Deputy Bruton indicated the review body had made it critically clear that performance pay must be linked to successful completion of highly demanding and challenging tasks. Will the Minister of State explain to me how he can justify people in FÁS getting such bonuses while they were literally stealing taxpayers' money and why management within the HSE, who failed to implement reforms that would assure a quality health service, should get those bonuses while funds for front line staff were being withdrawn? How can these bonuses be justified? Bonuses should have been about reform and performance, but the Government and senior management took them to be part of basic pay.

Herein lies the fundamental flaw in relation to the bonus system. It was considered by Government as part of basic pay and not part of the incentivisation process to try to reform and overhaul the public service. It is enormously frustrating to see people on the lowest income levels within the public service, those who are struggling at the moment, cry out for reforms. Their jobs are soul destroying because of the lack of leadership within management ranks in the public service. They now have to carry the can.

When he articulated the position of the Fine Gael Party regarding public sector pay, Deputy Richard Bruton made it quite clear that anyone under €30,000 should be exempt because such people were on the lowest pay and struggling to cope and manage.

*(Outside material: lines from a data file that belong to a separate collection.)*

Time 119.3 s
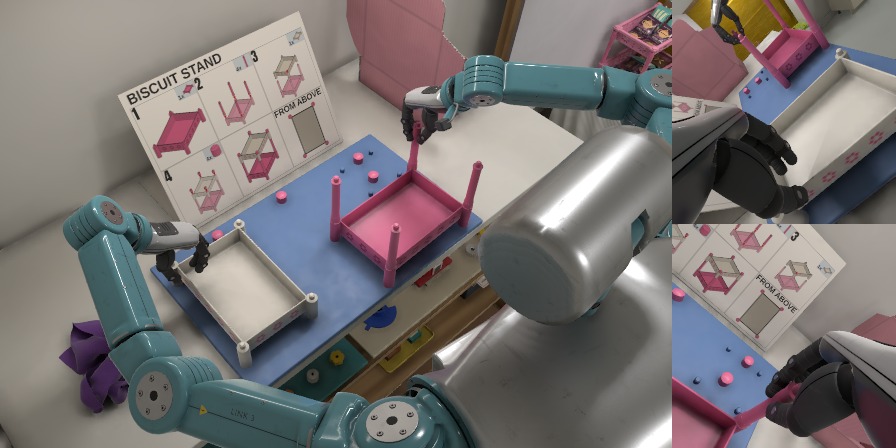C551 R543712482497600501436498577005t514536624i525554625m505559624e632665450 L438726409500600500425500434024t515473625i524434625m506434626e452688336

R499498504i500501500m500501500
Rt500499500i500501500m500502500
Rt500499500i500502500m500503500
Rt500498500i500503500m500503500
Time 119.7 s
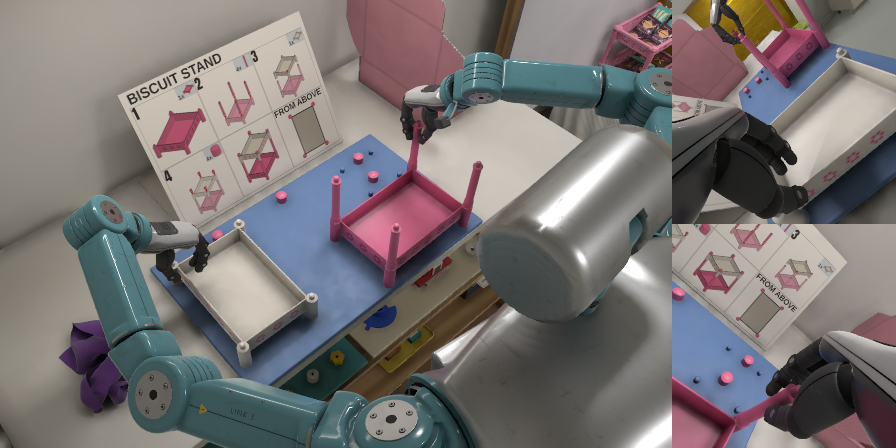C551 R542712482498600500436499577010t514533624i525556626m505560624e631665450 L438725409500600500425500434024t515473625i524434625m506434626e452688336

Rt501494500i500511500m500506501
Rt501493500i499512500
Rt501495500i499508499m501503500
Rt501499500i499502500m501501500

Anyone on under €75,000 would be better off under the Fine Gael proposals rather than the Government proposals introduced by the Minister.

What makes this remarkably frustrating is that this decision will set back any plans to reform our public services. Public servants at the coalface are the very ones who see the flaws within the system and who seek reform. It is amazing when one goes out to meet public servants. They raise the issue of the need for public sector reform; they have been working at the coalface, they have put in the long hours and they have given commitment and service to the public. Their management have collected their bonuses on that basis and now they have received a double bonus, since the original bonus is now being calculated as part of their pay for the purposes of pay cuts.

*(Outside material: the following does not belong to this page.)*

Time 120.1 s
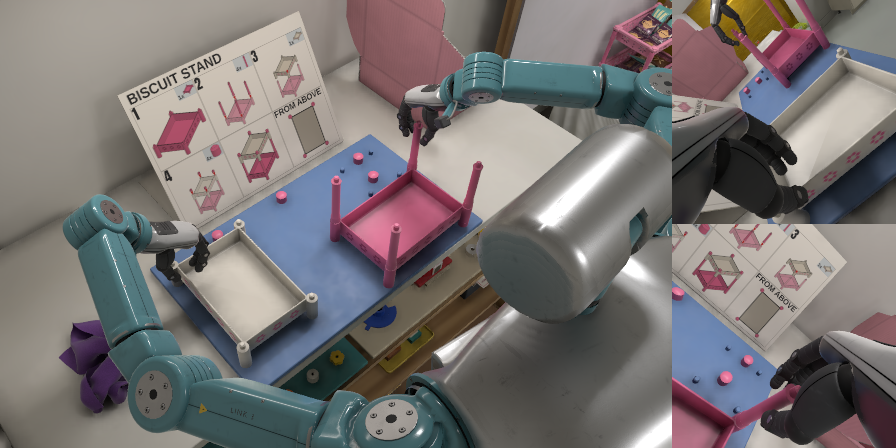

How can the Minister of State justify a situation where, since 2000, the senior grades have received 30% more in pay than those at the coalface working on a day-to-day basis? How can the Government justify a situation where assistant secretaries in Departments received a €76,000 increase during that period, some ten times the rate of pay of a clerical officer? Clerical officers and lower grades have taken double the pay cut of senior management within the public service. This decision is seriously flawed. It will set back reform of the public service for years and will cause complete industrial turmoil over the coming months.